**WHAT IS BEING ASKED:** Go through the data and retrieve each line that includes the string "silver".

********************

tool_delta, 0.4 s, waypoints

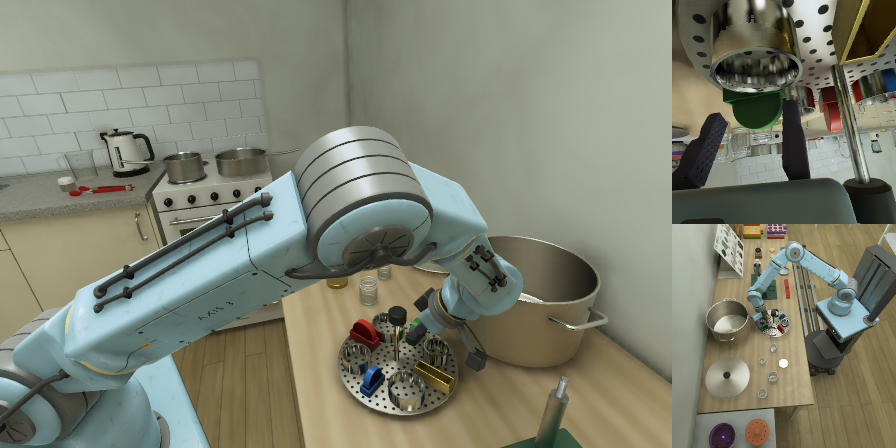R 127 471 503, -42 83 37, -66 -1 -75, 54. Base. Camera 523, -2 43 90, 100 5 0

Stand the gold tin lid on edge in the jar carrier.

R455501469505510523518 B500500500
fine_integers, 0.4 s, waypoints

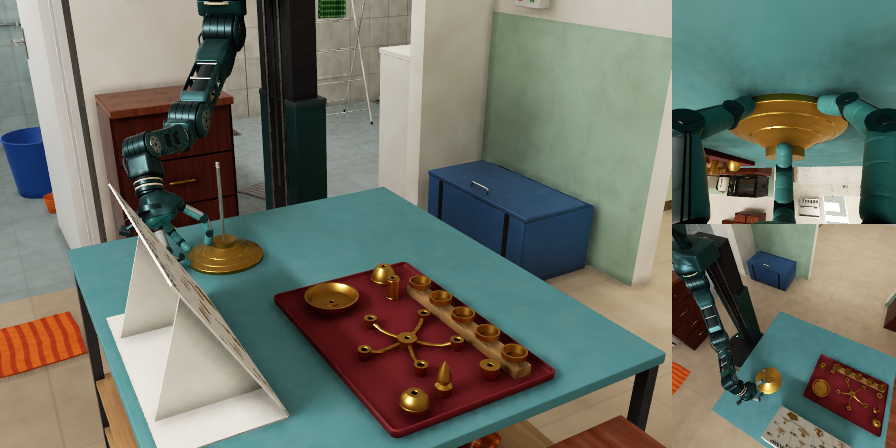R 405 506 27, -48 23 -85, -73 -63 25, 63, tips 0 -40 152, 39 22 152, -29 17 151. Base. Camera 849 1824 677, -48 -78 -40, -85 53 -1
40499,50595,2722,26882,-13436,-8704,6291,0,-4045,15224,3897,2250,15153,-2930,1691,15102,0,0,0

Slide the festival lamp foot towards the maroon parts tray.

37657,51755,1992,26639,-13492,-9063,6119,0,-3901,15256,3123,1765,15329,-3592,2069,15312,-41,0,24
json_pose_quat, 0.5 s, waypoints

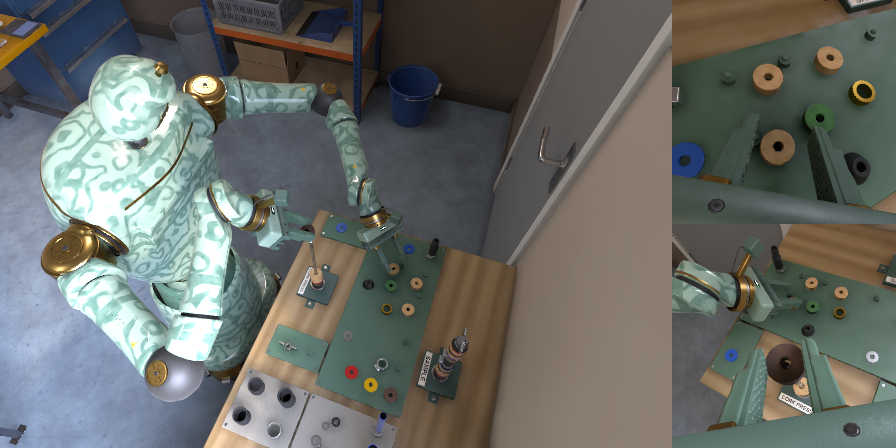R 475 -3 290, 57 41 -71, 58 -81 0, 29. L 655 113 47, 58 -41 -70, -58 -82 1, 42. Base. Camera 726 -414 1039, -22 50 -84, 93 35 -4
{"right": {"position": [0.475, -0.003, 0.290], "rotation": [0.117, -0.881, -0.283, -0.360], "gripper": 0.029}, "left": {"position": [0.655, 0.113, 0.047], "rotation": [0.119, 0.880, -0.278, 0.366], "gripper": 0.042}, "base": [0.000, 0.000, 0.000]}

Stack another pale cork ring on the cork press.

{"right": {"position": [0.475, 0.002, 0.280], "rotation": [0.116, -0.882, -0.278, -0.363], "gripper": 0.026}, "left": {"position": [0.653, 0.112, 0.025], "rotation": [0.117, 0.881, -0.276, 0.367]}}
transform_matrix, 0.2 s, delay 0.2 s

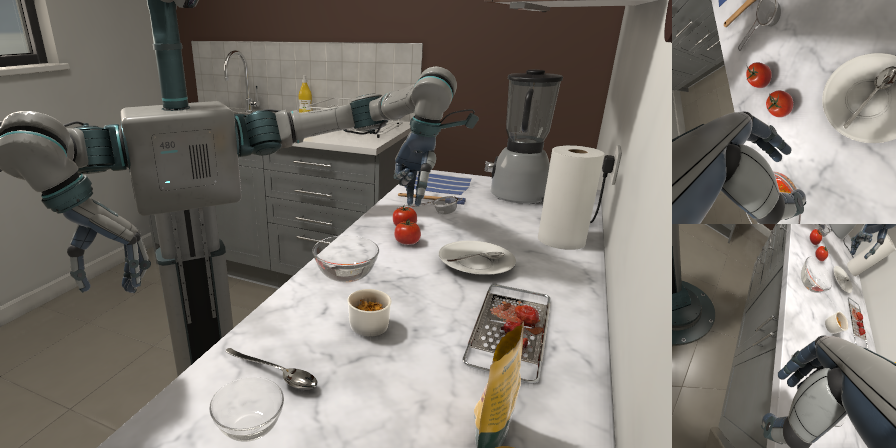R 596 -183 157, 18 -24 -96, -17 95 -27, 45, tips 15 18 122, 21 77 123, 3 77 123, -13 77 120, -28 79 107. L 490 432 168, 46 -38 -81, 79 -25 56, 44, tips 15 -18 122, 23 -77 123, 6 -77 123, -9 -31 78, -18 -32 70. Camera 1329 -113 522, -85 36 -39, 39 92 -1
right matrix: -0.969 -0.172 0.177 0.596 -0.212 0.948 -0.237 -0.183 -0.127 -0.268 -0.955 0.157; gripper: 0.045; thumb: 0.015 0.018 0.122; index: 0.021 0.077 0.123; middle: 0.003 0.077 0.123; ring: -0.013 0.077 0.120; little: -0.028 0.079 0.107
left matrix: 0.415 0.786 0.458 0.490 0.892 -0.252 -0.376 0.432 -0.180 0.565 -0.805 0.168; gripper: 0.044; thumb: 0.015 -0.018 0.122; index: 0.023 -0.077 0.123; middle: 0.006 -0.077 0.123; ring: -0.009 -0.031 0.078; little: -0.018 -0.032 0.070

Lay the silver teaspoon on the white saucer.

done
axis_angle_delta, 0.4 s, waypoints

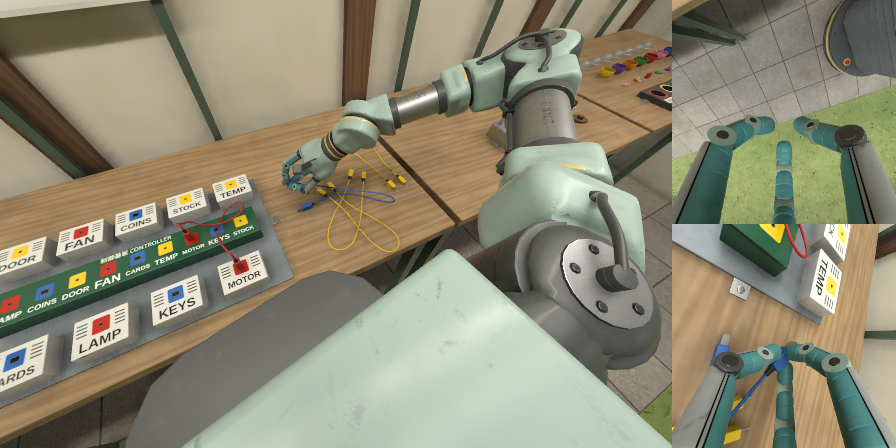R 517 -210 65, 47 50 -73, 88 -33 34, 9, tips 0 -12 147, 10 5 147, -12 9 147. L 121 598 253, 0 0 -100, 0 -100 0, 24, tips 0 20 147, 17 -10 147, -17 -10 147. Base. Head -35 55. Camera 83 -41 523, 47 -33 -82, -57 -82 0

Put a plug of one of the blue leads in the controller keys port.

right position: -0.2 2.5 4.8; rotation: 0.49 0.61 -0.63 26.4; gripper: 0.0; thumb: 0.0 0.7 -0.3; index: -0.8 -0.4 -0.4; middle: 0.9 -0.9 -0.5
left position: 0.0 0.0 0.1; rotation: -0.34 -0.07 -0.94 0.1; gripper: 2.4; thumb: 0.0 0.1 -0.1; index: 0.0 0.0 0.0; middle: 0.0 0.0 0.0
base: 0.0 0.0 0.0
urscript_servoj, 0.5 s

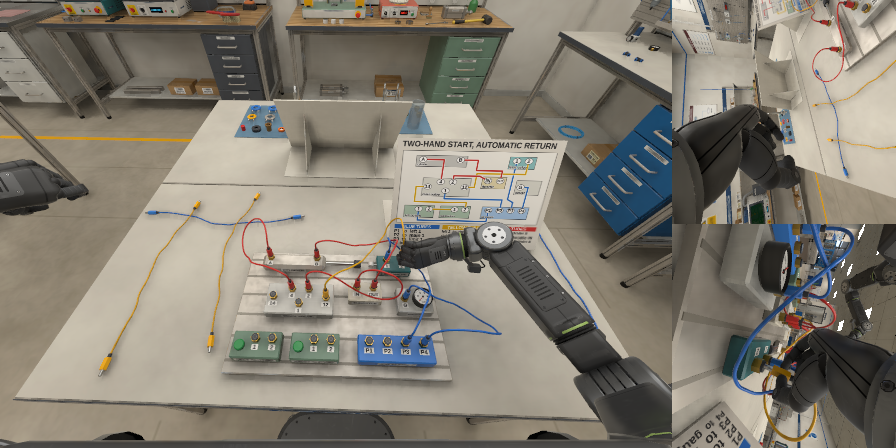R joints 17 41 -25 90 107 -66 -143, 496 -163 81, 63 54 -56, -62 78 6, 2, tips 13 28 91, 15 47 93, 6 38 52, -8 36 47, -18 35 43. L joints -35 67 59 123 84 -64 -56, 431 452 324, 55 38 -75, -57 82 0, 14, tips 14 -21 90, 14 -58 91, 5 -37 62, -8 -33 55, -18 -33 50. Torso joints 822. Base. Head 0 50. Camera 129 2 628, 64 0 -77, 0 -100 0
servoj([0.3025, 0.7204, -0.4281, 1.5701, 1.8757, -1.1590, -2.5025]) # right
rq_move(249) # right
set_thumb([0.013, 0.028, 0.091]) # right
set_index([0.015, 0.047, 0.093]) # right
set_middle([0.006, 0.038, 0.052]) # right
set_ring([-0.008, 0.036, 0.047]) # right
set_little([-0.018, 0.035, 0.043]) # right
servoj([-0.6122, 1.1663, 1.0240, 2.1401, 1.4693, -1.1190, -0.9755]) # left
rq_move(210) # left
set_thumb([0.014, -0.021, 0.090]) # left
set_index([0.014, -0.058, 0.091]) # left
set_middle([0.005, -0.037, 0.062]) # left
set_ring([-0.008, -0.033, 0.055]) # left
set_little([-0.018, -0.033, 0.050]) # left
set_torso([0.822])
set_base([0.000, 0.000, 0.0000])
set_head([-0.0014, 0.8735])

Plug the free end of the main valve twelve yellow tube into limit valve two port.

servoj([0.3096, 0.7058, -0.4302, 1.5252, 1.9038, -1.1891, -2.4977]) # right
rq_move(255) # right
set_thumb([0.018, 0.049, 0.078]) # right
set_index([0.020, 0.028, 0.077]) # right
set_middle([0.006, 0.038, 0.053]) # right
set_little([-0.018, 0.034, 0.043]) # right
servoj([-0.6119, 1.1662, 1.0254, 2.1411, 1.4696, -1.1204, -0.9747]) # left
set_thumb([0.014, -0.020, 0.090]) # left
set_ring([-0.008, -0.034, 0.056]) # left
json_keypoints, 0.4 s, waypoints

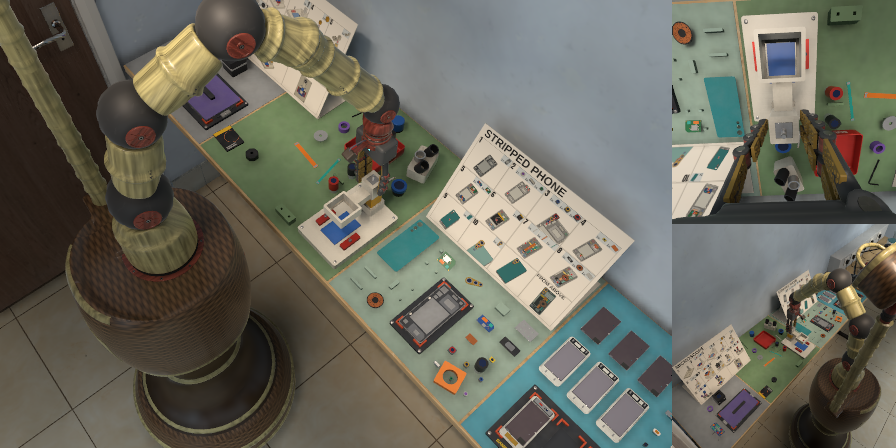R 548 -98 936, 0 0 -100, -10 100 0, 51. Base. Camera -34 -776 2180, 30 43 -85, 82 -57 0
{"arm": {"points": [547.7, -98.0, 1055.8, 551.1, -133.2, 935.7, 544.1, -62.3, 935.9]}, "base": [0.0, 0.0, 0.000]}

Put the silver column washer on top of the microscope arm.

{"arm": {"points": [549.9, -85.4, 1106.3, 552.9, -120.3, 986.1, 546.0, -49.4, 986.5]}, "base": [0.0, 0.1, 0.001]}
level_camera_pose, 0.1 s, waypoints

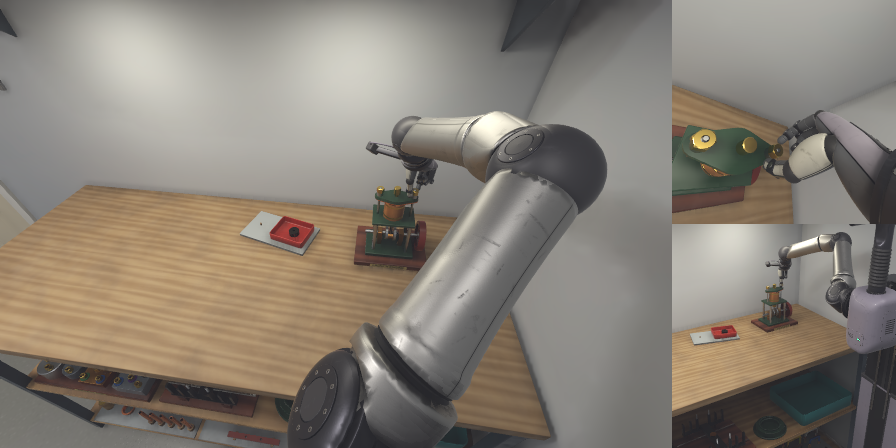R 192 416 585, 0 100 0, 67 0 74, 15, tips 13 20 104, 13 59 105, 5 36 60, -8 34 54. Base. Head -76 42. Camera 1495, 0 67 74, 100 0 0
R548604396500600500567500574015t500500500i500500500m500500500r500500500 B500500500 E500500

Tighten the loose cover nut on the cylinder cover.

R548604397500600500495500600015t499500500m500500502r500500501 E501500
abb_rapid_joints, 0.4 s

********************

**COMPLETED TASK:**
Lay the silver teaspoon on the white saucer.
Put the silver column washer on top of the microscope arm.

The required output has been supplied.